Across various domains, specialised applications are deployed to collect and generate data that model or measure the behaviour of complex systems, whether natural, such as biological systems, or engineered, such as power grids. While numerous data analytics tools have been developed to uncover trends within the data, ranging from traditional pattern mining techniques to advanced Machine Learning (ML) architectures, challenges remain regarding interpretability, robustness, and adherence to domain-specific knowledge. Beyond collected data, nearly all sectors of human expertise have a reservoir of established knowledge, specific to the system being studied or general to the domain, which often remains underutilised in data-driven approaches. This thesis focuses on enhancing data processing and analysis by integrating available knowledge into data-driven methods. Specifically, two types are explored: relational knowledge, which captures relationships between entities and is typically represented using graphs, and declarative knowledge, which expresses facts about the domain and is formalised using logic formulæ. On the one hand, graph-based encoding enables the use of techniques from graph theory and network science; on the other, rule-based knowledge representation harnesses the formalism and reasoning capabilities of computational logic. 

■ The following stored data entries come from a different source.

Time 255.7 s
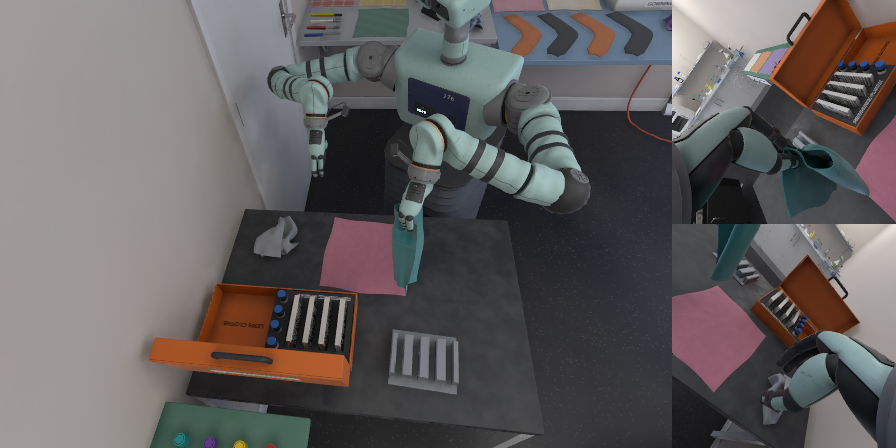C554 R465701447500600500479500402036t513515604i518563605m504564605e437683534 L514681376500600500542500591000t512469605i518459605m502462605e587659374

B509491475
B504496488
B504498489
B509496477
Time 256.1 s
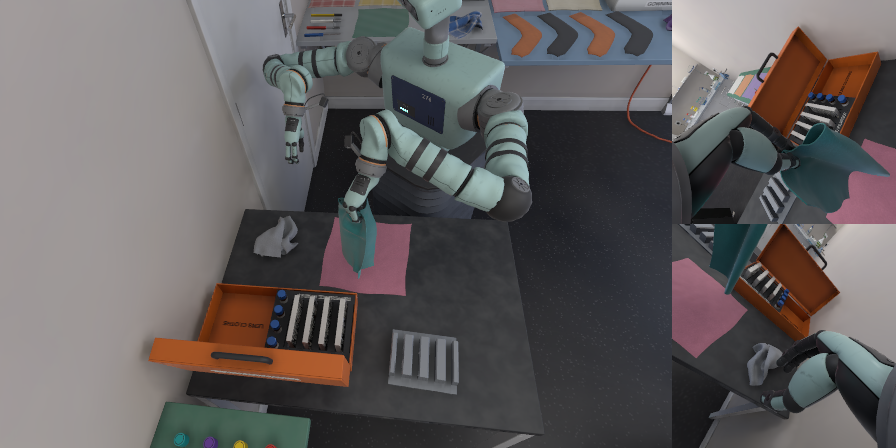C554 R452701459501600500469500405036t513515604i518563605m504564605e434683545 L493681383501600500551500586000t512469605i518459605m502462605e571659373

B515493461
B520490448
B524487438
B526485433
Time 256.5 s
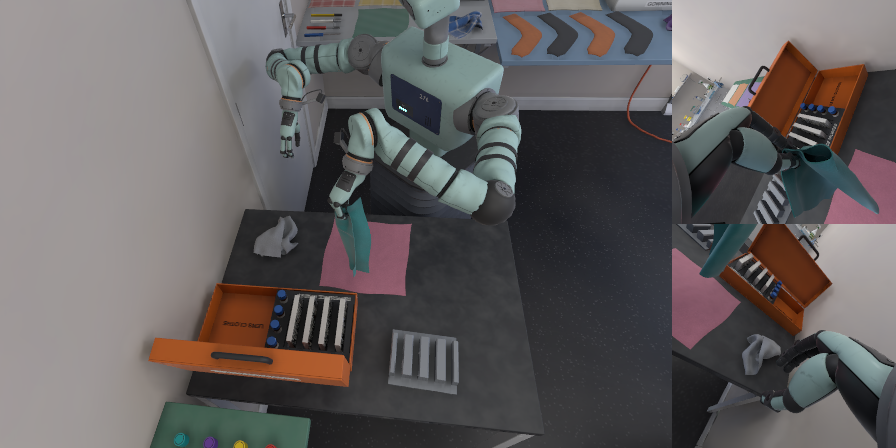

The first half of the thesis examines how relational knowledge can be applied to data processing tasks, targeting domains where the structural relationships between entities can predict system properties or are integral to understanding system behaviour but remain underutilised: distributed computing and biological systems. In distributed computing systems, the focus is on distributed averaging algorithms and the relationship between the topology of the communication network (structure) and the convergence rate of the algorithm operating on that network (function). Key contributions include modelling the effect of graph topology on algorithmic convergence across four graph families and confirming the predictive power of both global and local metrics. A novel distributed approach is introduced, enabling nodes to estimate convergence rates, with applications in dynamic topologies and outlier detection. Additionally, the impact of network modularity on performance is thoroughly explored, inspiring the design of a novel community-aware gossip scheme that outperforms traditional schemes. In biological systems, metabolomics emerges as a promising research area, as traditional pathway-based methods often fall short due to inaccuracies, incompleteness, or inconsistencies in annotations. Metabolic data analysis is augmented by leveraging the chemical structure of metabolites, extending techniques from drug discovery to metabolomics. Initially, ML models are trained on graph-based and vector-based encodings of metabolites, achieving satisfactory performance and demonstrating the predictive power of metabolite structures over metabolic outcomes. Then, feature importance analysis is conducted on the trained models to identify the most predictive chemical configurations, providing insights into affected metabolic pathways that corroborate previous findings while opening new avenues for exploration. Furthermore, the limitations of existing structural encodings are examined and addressed by proposing novel representations tailored to metabolomics that enhance both resolution and interpretability. 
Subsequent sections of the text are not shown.